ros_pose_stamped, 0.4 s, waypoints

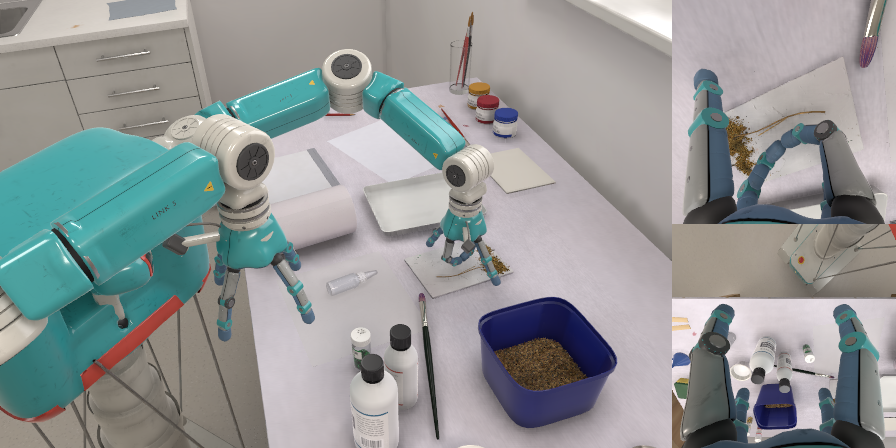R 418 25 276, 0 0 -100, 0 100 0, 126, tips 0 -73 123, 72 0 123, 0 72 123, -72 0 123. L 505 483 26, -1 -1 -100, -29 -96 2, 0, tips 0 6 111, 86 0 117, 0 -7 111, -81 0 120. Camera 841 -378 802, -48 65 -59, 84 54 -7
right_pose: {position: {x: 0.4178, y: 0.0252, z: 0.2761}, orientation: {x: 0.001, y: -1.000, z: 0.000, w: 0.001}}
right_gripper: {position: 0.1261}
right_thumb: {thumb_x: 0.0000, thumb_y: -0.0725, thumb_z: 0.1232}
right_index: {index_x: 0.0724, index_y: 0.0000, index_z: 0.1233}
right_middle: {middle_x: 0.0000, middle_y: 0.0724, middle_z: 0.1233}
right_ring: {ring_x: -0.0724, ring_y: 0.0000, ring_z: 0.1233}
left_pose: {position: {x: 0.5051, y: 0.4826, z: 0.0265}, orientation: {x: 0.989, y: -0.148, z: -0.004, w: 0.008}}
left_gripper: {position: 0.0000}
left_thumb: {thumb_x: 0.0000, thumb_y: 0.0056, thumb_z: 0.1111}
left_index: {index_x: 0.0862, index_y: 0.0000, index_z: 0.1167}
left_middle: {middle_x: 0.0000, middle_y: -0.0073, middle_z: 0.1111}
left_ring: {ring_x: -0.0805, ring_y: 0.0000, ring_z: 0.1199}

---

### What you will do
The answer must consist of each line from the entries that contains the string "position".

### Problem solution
right_pose: {position: {x: 0.4178, y: 0.0252, z: 0.2761}, orientation: {x: 0.001, y: -1.000, z: 0.000, w: 0.001}}
right_gripper: {position: 0.1261}
left_pose: {position: {x: 0.5051, y: 0.4826, z: 0.0265}, orientation: {x: 0.989, y: -0.148, z: -0.004, w: 0.008}}
left_gripper: {position: 0.0000}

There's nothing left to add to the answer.